The 2016-2018 period had a limited number of attractive products; thus, particularly special projects were immediately absorbed by the market. At this current stage, investors are becoming stricter and more fastidious with different product lines. They are also giving criteria to screen products and developers. In addition, before spending money, actual buyers are now deeply concerned about a product’s location, convenience, and utilities. This shows that there are more and more criteria for housing products are interested by consumers.

The nature of Hanoi investors, people with thin and few capital, is to invest in Hanoi or nearby opportunities. The resort real estate is the main market attracting idle money, often from professional investors, 10% for rent, 30% for investment, and 60% for ownership.

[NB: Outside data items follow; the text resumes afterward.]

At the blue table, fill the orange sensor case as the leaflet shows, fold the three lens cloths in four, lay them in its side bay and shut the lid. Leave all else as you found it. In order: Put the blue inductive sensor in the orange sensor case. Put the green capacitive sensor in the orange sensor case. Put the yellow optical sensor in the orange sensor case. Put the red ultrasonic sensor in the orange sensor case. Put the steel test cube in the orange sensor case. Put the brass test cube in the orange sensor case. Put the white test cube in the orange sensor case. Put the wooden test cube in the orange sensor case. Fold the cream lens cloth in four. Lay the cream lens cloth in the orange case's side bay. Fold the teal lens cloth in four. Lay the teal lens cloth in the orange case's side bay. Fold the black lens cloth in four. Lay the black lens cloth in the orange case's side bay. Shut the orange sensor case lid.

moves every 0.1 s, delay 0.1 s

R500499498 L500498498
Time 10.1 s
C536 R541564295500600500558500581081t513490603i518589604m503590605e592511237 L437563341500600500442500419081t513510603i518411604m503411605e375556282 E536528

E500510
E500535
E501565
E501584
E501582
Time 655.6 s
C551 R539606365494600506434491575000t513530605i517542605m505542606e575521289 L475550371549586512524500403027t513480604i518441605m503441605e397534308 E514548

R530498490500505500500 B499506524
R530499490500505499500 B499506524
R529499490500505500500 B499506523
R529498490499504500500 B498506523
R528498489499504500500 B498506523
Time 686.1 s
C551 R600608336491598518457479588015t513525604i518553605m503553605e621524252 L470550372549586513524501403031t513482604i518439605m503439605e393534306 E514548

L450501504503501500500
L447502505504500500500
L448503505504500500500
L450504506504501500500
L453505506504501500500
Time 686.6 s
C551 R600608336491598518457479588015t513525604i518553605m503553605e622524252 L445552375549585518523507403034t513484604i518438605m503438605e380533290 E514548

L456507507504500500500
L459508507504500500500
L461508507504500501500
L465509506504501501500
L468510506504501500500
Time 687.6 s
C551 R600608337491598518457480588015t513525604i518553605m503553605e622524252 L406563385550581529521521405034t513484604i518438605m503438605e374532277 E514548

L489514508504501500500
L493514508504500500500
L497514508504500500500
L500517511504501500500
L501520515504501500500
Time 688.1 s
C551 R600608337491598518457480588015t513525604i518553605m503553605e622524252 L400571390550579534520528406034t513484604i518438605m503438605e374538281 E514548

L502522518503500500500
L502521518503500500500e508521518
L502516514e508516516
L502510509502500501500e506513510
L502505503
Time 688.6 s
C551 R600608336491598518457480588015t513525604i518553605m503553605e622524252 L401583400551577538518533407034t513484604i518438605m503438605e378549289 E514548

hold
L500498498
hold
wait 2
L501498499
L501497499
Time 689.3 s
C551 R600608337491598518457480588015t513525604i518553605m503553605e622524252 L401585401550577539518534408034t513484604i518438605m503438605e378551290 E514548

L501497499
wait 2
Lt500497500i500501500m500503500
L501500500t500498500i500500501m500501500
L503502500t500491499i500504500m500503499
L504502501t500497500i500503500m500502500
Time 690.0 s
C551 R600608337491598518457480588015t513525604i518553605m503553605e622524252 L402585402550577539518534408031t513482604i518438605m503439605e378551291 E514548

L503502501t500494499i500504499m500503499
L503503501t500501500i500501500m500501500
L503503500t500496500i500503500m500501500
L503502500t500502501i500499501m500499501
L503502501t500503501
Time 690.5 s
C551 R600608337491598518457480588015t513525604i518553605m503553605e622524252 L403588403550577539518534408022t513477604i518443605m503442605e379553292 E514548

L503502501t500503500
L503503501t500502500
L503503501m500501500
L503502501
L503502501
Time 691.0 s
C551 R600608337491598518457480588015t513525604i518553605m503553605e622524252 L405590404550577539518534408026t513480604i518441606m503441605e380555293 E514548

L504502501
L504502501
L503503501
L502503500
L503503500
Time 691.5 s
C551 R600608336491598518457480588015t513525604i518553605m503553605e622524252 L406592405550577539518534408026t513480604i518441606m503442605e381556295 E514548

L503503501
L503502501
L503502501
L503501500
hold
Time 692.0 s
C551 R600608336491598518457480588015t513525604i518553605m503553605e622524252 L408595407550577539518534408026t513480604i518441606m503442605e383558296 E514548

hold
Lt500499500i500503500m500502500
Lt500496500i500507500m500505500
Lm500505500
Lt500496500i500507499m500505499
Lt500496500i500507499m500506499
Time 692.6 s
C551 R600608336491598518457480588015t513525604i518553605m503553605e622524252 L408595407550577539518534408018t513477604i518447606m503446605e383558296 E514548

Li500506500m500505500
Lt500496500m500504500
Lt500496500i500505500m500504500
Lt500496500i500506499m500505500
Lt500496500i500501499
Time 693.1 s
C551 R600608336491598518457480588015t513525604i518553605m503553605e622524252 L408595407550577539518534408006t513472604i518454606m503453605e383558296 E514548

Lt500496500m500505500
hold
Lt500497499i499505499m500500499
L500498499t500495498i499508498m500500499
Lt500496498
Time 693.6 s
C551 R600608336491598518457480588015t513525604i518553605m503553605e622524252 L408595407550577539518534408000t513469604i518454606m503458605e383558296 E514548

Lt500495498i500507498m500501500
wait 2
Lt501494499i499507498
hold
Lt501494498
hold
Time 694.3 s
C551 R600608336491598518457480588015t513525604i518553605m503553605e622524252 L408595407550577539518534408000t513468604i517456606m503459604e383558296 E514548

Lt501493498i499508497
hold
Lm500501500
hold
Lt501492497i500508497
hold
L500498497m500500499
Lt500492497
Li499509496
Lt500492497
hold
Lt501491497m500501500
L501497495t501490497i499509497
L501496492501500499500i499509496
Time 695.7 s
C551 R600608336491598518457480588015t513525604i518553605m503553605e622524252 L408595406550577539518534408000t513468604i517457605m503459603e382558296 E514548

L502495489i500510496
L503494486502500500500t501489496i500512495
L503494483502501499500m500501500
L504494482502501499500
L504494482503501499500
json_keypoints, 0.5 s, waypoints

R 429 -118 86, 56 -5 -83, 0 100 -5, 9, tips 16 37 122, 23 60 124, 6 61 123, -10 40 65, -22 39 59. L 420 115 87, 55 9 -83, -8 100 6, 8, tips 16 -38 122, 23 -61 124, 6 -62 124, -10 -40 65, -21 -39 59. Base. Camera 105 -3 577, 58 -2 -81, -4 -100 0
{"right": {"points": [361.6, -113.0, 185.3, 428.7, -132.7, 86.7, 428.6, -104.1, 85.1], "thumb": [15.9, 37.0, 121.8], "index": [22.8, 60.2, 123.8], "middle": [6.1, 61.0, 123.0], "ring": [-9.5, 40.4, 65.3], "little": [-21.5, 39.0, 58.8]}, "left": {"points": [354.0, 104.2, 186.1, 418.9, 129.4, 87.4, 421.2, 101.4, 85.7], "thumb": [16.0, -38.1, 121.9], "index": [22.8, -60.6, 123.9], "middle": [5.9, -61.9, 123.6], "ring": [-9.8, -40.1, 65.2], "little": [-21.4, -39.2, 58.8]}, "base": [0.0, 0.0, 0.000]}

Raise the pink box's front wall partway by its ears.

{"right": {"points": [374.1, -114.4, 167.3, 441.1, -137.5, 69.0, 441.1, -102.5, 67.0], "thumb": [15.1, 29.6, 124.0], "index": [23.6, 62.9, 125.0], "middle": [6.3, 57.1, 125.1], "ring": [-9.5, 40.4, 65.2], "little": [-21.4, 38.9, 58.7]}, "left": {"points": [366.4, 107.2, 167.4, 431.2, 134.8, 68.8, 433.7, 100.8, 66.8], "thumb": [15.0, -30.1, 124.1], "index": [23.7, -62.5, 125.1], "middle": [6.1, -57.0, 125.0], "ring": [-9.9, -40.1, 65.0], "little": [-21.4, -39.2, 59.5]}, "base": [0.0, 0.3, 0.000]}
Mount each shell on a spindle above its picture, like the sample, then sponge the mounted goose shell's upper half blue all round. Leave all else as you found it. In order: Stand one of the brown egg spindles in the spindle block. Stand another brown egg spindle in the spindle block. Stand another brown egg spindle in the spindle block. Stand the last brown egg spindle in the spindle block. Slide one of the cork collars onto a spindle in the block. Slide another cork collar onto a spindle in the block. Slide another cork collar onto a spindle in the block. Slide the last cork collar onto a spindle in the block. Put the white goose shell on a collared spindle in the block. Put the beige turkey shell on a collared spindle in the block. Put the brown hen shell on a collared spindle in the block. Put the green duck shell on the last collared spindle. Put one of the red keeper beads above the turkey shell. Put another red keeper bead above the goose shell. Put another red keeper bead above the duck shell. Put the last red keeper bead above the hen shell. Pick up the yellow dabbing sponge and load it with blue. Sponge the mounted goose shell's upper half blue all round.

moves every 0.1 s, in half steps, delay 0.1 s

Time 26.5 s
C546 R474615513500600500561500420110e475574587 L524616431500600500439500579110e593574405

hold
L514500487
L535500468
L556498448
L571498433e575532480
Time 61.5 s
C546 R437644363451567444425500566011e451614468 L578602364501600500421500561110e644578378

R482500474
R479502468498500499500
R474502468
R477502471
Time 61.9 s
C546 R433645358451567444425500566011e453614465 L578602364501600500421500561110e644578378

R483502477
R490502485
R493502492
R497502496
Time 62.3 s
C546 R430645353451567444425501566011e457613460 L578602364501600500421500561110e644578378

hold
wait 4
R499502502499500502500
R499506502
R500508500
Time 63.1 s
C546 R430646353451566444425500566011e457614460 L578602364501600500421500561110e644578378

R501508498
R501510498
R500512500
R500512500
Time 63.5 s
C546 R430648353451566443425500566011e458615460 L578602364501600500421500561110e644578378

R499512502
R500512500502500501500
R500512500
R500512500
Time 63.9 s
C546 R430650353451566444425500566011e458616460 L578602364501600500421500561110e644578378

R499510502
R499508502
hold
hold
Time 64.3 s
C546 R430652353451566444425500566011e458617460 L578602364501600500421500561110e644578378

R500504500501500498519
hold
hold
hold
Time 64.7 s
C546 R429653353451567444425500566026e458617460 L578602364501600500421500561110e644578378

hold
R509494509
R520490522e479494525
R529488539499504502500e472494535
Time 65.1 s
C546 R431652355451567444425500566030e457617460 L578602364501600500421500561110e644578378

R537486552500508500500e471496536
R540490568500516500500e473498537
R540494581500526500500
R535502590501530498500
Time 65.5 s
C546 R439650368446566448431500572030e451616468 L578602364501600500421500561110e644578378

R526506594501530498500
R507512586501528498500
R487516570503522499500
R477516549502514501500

The current tendency of the majority of customers is to return to original real estate products such as sea villas, sea condos, and vacation resorts. This is because derivative real estate products are often only contemporary; and over time, some will be eliminated while others will change according to tastes, trends, and the development of the economy.

In the process of development, derivative real estate products are faced with many difficulties and obstacles, in which the biggest barrier is the legal system. With new product lines, sometimes policies and regulations cannot keep up, so the legal framework for many derivative products is still unclear and inconsistent.

This has a significant impact on the trading activities of these product, eventhough investors have been making great efforts in product development and operation transparency.

On the other hand, original products are always the root of the real estate market. Every human activity is associated with real estate: living, working, doing business; therefore, orinal products will be the never-changing core of the market.

What about provincial markets?

The cashflow towards provincial markets are mostly from speculators. There may be investors but they are often locals living in the province. The provincial market in 2018 really attracted attention. The basic principle is that because provinces are growing strongly, the speed of urbanization is fast, the enterprises and the rich in the provinces are greatly increasing.

When living conditions are high, people demand better life’s quality and safety. That is why the provincial real estate market develops very quickly, to meet demand. Many investors who have houses in big cities, still prefer to own houses in other provinces. In particular, investors will be attracted to any province that offers inviting policies.

What are your thoughts on the projects developing along highways between big cities and provinces?

Often time people assume that road opening means opportunities for  residential real estate; however, long-distance highways do not have many exits and you are allowed to stop only at some certain points. If there is a project developing along highways, it will not be sold to anybody.

Moreoever, highway project developers invest a huge amount of money in professional and modern rest areas, so no vehicle will suddenly stop in the middle of the road to do any business.

In fact, in other countries, after establishing highways, real estate is developed following the wheel rotation. Accordingly, real estate projects will be attractive to buyers and investors if it is located in government planned areas, connected to community and highway systems.